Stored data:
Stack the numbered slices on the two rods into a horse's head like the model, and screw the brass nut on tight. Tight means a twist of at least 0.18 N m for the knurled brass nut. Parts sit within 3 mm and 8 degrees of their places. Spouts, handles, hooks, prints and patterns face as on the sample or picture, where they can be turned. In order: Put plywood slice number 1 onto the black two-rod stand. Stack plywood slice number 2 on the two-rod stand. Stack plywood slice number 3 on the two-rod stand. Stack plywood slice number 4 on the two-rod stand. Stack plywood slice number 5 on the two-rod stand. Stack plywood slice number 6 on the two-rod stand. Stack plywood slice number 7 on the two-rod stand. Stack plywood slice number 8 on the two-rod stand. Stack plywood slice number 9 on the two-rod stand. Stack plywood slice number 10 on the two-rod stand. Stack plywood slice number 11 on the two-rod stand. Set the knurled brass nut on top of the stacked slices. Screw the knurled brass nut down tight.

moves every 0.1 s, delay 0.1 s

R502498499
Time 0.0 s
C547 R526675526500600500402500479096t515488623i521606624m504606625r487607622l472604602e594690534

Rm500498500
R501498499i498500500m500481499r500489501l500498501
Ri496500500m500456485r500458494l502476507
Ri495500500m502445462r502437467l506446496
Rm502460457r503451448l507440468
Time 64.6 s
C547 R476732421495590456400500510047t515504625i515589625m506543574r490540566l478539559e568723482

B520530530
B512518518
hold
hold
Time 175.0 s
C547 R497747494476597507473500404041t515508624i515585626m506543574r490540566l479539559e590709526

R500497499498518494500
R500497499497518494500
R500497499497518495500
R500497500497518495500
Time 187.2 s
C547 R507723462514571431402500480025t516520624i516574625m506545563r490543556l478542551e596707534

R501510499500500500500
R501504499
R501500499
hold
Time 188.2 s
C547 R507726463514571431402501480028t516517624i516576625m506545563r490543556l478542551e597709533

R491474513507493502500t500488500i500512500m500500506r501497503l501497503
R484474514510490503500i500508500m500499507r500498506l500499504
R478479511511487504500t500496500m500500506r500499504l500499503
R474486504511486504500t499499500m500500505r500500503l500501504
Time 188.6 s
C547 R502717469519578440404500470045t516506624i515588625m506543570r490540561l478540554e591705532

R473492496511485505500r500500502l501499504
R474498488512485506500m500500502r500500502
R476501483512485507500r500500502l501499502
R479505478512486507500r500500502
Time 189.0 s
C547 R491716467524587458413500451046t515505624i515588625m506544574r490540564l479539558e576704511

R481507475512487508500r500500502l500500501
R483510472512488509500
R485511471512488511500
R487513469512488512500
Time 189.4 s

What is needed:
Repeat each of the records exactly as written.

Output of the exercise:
Stack the numbered slices on the two rods into a horse's head like the model, and screw the brass nut on tight. Tight means a twist of at least 0.18 N m for the knurled brass nut. Parts sit within 3 mm and 8 degrees of their places. Spouts, handles, hooks, prints and patterns face as on the sample or picture, where they can be turned. In order: Put plywood slice number 1 onto the black two-rod stand. Stack plywood slice number 2 on the two-rod stand. Stack plywood slice number 3 on the two-rod stand. Stack plywood slice number 4 on the two-rod stand. Stack plywood slice number 5 on the two-rod stand. Stack plywood slice number 6 on the two-rod stand. Stack plywood slice number 7 on the two-rod stand. Stack plywood slice number 8 on the two-rod stand. Stack plywood slice number 9 on the two-rod stand. Stack plywood slice number 10 on the two-rod stand. Stack plywood slice number 11 on the two-rod stand. Set the knurled brass nut on top of the stacked slices. Screw the knurled brass nut down tight.

moves every 0.1 s, delay 0.1 s

R502498499
Time 0.0 s
C547 R526675526500600500402500479096t515488623i521606624m504606625r487607622l472604602e594690534

Rm500498500
R501498499i498500500m500481499r500489501l500498501
Ri496500500m500456485r500458494l502476507
Ri495500500m502445462r502437467l506446496
Rm502460457r503451448l507440468
Time 64.6 s
C547 R476732421495590456400500510047t515504625i515589625m506543574r490540566l478539559e568723482

B520530530
B512518518
hold
hold
Time 175.0 s
C547 R497747494476597507473500404041t515508624i515585626m506543574r490540566l479539559e590709526

R500497499498518494500
R500497499497518494500
R500497499497518495500
R500497500497518495500
Time 187.2 s
C547 R507723462514571431402500480025t516520624i516574625m506545563r490543556l478542551e596707534

R501510499500500500500
R501504499
R501500499
hold
Time 188.2 s
C547 R507726463514571431402501480028t516517624i516576625m506545563r490543556l478542551e597709533

R491474513507493502500t500488500i500512500m500500506r501497503l501497503
R484474514510490503500i500508500m500499507r500498506l500499504
R478479511511487504500t500496500m500500506r500499504l500499503
R474486504511486504500t499499500m500500505r500500503l500501504
Time 188.6 s
C547 R502717469519578440404500470045t516506624i515588625m506543570r490540561l478540554e591705532

R473492496511485505500r500500502l501499504
R474498488512485506500m500500502r500500502
R476501483512485507500r500500502l501499502
R479505478512486507500r500500502
Time 189.0 s
C547 R491716467524587458413500451046t515505624i515588625m506544574r490540564l479539558e576704511

R481507475512487508500r500500502l500500501
R483510472512488509500
R485511471512488511500
R487513469512488512500
Time 189.4 s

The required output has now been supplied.